Pinkoski only needs to tell most of his readers that scientists are lying because..., and he's got them. For Pinkoski makes sense to them in their eyes, so he can remake the evidence for them to fit their anthropomorphic conceptions of God and science. Indeed, many are grateful that he does this, feeling the tension caused by contrary claims drain away as Pinkoski "explains" what really happened.

Glen D
http://tinyurl.com/b8ykm

Two things:
A) Is it Stegomoeba or Acanthamoeba?
and
B) I want to say that the ancient Hebrews should have had an 11th commandment, "THOU SHALT NOT USE GOD AS AN EXCUSE TO BE A TOTAL MORON," but, technically speaking, that's one of the exact things they meant when they already wrote "Thou shalt not take thy Lord's name in vain."

It just goes to show that there is no argument in the creationist armamentarium more powerful than the blatant non sequitur. It leaves one's opponent stunned and momentarily speechless. Perhaps it's the direct lineal descendant of the biblical "jawbone of an ass."

I've asked this question before...is there a biblical injunction against learning to spell? Note the clever way Pinkoski resolves his confusion about whether to use "it's" or "its" as a pronominal adjective -- it should be "its" -- he spells it two different ways in the same sentence.

If "evolution" is true, then each major life form would have to evolve it's own eyes (as well as every other major organ of its body)!

PZ:
"It's not online. You have to actually view it on paper!"

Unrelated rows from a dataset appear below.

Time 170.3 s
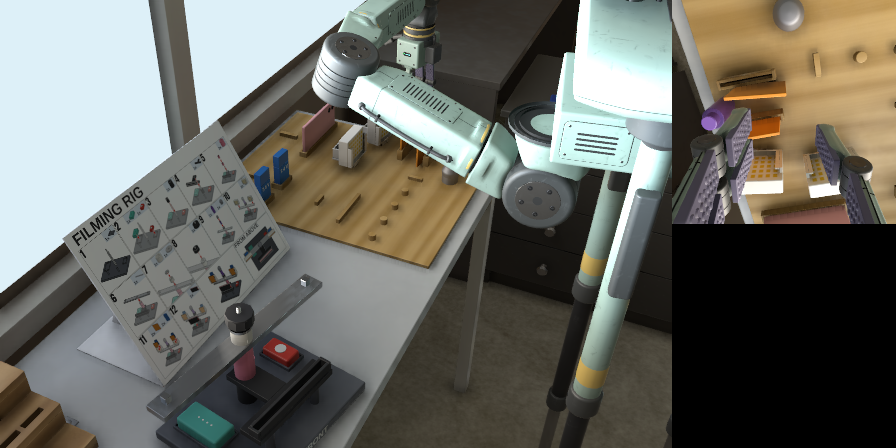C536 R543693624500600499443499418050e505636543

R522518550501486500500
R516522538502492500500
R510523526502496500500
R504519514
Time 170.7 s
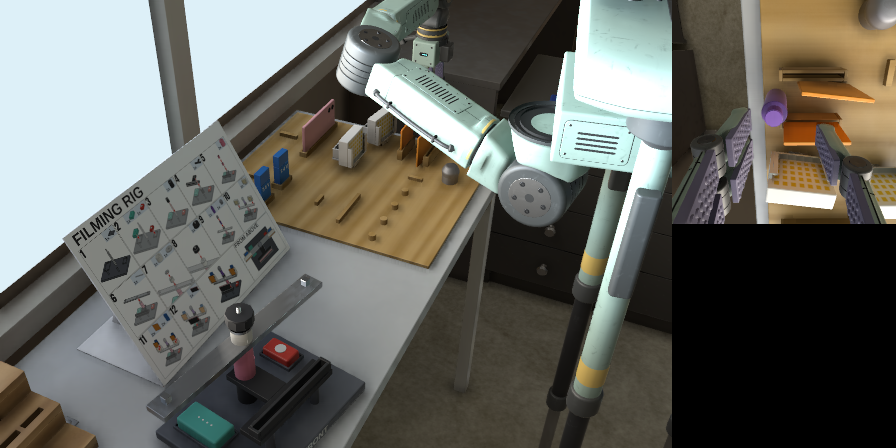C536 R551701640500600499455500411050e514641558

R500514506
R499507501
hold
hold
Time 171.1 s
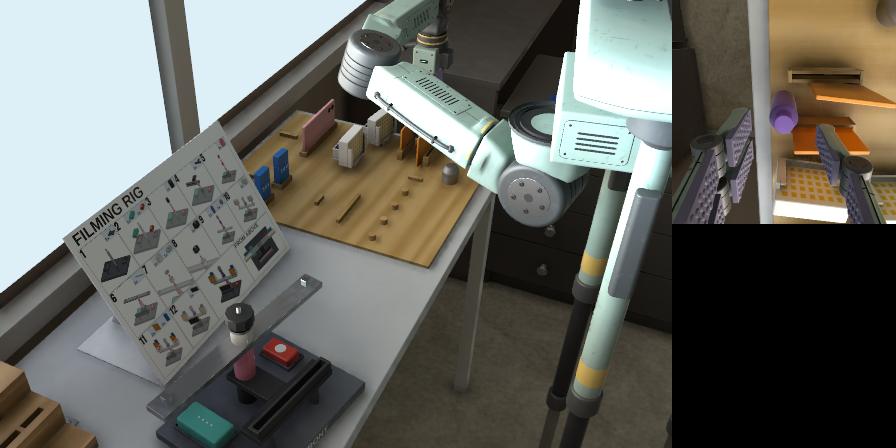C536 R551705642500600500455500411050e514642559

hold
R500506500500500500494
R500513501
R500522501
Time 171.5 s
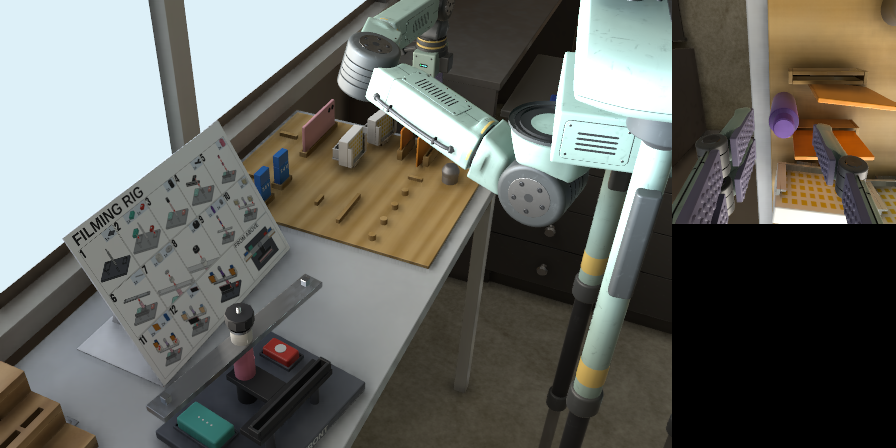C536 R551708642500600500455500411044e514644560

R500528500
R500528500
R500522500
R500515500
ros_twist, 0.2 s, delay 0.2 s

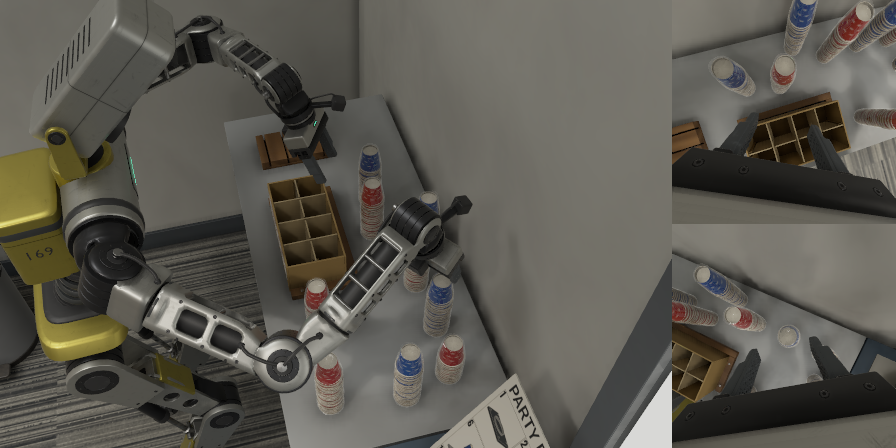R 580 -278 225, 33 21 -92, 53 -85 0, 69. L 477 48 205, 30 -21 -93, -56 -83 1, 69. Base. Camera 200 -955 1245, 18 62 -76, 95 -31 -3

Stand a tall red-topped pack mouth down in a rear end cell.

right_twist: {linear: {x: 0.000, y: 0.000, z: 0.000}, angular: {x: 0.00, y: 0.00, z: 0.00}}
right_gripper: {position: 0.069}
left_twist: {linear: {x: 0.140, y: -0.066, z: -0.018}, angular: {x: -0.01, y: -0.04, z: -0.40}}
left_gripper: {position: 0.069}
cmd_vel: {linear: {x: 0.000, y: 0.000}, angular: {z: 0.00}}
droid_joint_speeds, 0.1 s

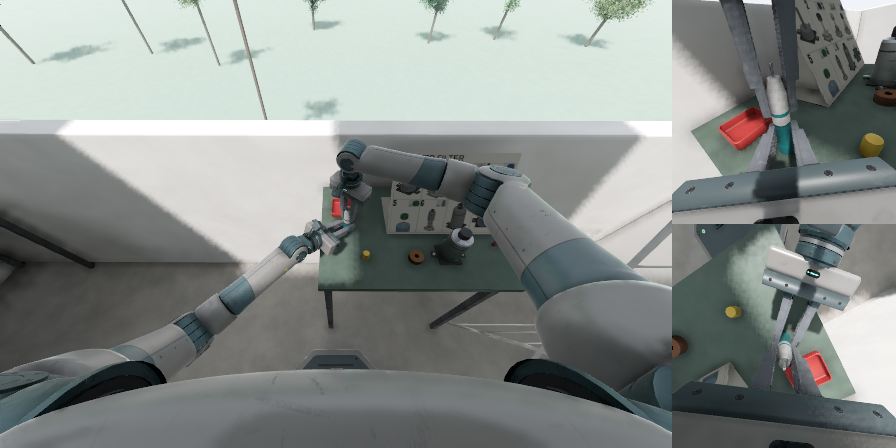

Exactly...where it's easier to pass around a bunch of small churches with insulated groups of attendees, many of whom do not have internet access, and generally fear technology. It also keeps the message and "evidence" out of the hands of those who might question its validity, and send it sinking to the bottom of the ocean with the Titanic.

I think this fake debate is getting to the point where Christians that believe in the viability of evolution (they do exist) need to start printing their own anti-creationist rhetoric pieces and handing them out at churches or something.

By BlueIndependent (not verified) on 09 Aug 2006 #permalink

Is Amazing Facts one of those periodicals I see on the rack at the Quickie Mart--with headlines like "Elvis, Buddy Holly, and Jesus Return and Form New Band" or "Batboy Kills and Eats Members of Spelunking Expedition"? Fer cryin' out loud, can this guy Pinkoski feed himself? I've run into candied yams that were more erudite.

Evolution does not occur because individuals want it to happen.

Huh? You mean that "_Will_ yourself to evolving a Larger Penis" email was lying to me? MAn, I gotta demand my money back from that guy in Nigeria...

Now he leads the Sacramento SDA church and Amazing Facts, apparently with great benefit to his intellectual peer, Pinkoski (I did not know this part before today).

...this SOB is here in Sacramento? Argh...

Heh. I still think the dumbest argument I've ever heard leveled at the scientific consensus ("evolution") is the claim that "the LAW of superposition" (emphasis in original) renders evolution impossible.